Perhaps the most remarkable recent example of the mashed-up vampire, is the 2012 movie, Abraham Lincoln: Vampire Hunter, from the Kazakh director Timur Bekmambetov and based on the 2010 novel of the same name by Seth Grahame-Smith. The basic plot conceit is what one might expect from the title: the president and Great Emancipator was, in his secret hours away from the demands of the Civil War, engaged in protracted battle with bloodsucking revenants. Why Abraham Lincoln, exactly? Because he, like Buffy or Van Helsing, represents the force of good against evil? Because he is a rough contemporary of Le Fanu and Baudelaire? Perhaps, but the real reason for bringing Lincoln into contact with the vampires seems to be incongruity itself: like Nietzsche Family Circus, Kim Kierkegaardashian, or Pride and Prejudice and Zombies, our era loves to mix oil and water, to force together elements that on their own would always remain separate. The results are often hilarious, and yet, also, somewhat empty: why did we care in the first place? The answer does not necessarily make itself known.

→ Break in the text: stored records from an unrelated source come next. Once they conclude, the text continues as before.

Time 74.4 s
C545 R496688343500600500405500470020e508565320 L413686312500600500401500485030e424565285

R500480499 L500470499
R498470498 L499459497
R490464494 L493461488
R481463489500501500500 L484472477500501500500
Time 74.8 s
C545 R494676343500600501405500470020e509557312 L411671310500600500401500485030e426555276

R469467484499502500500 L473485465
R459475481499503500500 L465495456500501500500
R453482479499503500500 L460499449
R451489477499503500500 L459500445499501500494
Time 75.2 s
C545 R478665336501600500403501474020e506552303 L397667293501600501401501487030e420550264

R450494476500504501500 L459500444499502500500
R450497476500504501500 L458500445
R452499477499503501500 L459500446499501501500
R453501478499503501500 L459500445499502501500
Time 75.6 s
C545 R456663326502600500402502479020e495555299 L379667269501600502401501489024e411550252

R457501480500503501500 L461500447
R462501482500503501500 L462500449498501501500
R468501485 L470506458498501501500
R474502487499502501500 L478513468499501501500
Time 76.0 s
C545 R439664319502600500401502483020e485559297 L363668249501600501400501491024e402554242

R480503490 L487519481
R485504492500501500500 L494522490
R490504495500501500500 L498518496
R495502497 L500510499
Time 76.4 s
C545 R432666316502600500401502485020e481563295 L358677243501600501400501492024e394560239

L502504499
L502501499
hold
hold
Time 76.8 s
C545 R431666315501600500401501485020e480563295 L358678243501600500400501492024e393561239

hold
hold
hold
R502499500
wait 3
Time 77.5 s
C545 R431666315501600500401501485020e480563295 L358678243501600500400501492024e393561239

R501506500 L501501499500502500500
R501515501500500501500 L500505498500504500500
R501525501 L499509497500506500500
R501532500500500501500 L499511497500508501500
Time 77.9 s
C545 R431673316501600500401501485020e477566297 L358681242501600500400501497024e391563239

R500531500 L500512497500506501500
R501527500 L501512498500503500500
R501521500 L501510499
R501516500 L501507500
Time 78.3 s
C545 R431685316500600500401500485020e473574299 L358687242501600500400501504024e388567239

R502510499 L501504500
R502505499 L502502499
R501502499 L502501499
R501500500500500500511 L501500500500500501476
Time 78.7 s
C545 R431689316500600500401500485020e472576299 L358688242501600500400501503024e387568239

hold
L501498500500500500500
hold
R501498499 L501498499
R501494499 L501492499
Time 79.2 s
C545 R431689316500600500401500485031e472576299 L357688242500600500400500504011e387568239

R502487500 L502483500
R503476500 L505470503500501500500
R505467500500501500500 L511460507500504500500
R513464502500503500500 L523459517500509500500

Vampire stories seem to have a way not just of reflecting contemporary sensibilities and cultural transformations, but also of anticipating them. Pardon the glimmer of credulousness when I say this, but there is something astounding in the interwoven life and art of Sharon Tate, who starred in Roman Polanski’s 1967 film The Fearless Vampire Killers, or Pardon Me, But Your Teeth Are in My Neck, married the director, and two years later, while pregnant with Polanski’s child, was murdered by the Manson family in their helter-skelter spree. The Fearless Vampire Killers, as it is usually called for the sake of convenience, is a strange film. It is, as its full title suggests, meant to be a spoof, a rollicking send-up, a bit of fun. But it is far too dark to be fun. It is weighted with the historical legacy of serious European literature and folklore: a sort of churning-up and examination of the buried fantasies and memories that must have animated Polanski’s childhood imagination. Its color and light suggest something closer to avant-garde Soviet cinema, such as that of Sergei Paradjanov, than anything familiar from Hollywood. It is dank, cobwebby, perverse, and impossible to watch Tate’s Sarah Shagal, innocently taking a bath in a Transylvanian castle unaware of her fate, without thinking of the actress’s own fate beyond the confines of the story.
Polanski’s film was adapted for stage productions in Paris and other European cities, presented as a schlocky musical: a bit of fun, as we originally expected to believe the film to be, at least if we listened to the marketing division of MGM. But so it always is, with vampires. They flit back and forth, between our deepest darkest fantasies, and our need for a bit of fun and distraction. This is perhaps the most important reason for their tremendous adaptive success, and their near certain survival into the future, no matter what new degradations of our artistic values and sensibilities await us, no matter how stupid future marketers of popular entertainments will take us to be.
But, I suppose, here I am starting to sound like a decadent aesthete myself, unfit for this world and yearning for something that has been irrevocably lost. I have been writing all night, now, and I sense the first light piercing through my study’s window. Excuse me while I get up to shut the blinds.